Degraded performance / Dropped agent connections

Incident Report for Dixa

Postmortem

We experienced two slightly different incidents on Monday the 6th of November, both of which are covered here. The first one, starting gradually around 10.01 AM (UTC+1), affected multiple components across the Agent Interface, and was caused by the underlying database slowly becoming overloaded.

By 10.15 AM (UTC+1), the database was saturated, and affected components became very unresponsive as a result which was mostly noticeable with the Dashboards not loading. Engineers immediately convened and concluded that the relevant database had to be scaled to handle this unprecedented, persistent load. By 10.46 AM (UTC+1) the scaling was completed and only minutes later, at 10.48 AM (UTC+1), both response times and error rates had leveled off.

For the second issue, which occurred at 12.03 PM (UTC+1) WebSocket connections were dropped resulting in a high rate of reconnections. The natural surge in reconnects caused a significant spike in system load, resulting in overall slowness lasting for about 6 minutes, until connections were back at previous levels around 12.09 PM (UTC+1)

Other than the immediate actions taken which included database scaling, we will revisit our alerting to make sure we’re notified early enough, such that we can avoid protracted system degradation from happening altogether. Moreover, we are already actively working on migrating the heaviest workloads away from this database to further lower the load on the system.

For the WebSocket connection issue, we are looking to increase the predictability for when connections may be closed such that it would minimize the effect on actively working agents.

We deeply apologize for any inconvenience this may have caused.

Posted Nov 10, 2023 - 12:46 CET

Resolved

All known issues to this incident have been resolved. We thank you for your patience and cooperation.

Post-mortem about this incident will be posted within 5 business days.

Posted Nov 06, 2023 - 14:28 CET

Update

We just had the same incident occur again.

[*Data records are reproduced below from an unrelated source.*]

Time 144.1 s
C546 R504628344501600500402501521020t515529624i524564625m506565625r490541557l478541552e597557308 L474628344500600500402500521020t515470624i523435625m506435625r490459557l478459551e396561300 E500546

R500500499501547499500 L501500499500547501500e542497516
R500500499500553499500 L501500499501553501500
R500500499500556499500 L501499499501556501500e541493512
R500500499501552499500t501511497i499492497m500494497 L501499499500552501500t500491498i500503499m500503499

We will continue to monitor the results.

Next update at 14:30 CET

Posted Nov 06, 2023 - 12:31 CET

Monitoring

We are happy to inform, that our teams have deployed a fix for the issue. We are seeing significant improvements in the stability. We will continue to monitor the results.

Next update at 13:00 CET

Posted Nov 06, 2023 - 10:53 CET

Update

We have received reports of instability in the platform. We are investigating the issue.

Next update at 11:10 CET

Posted Nov 06, 2023 - 10:41 CET

Investigating

We have received reports of instability in the platform. We are investigating the issue. Updates will follow

Posted Nov 06, 2023 - 10:33 CET

This incident affected: Agent Interface (Agent Interface).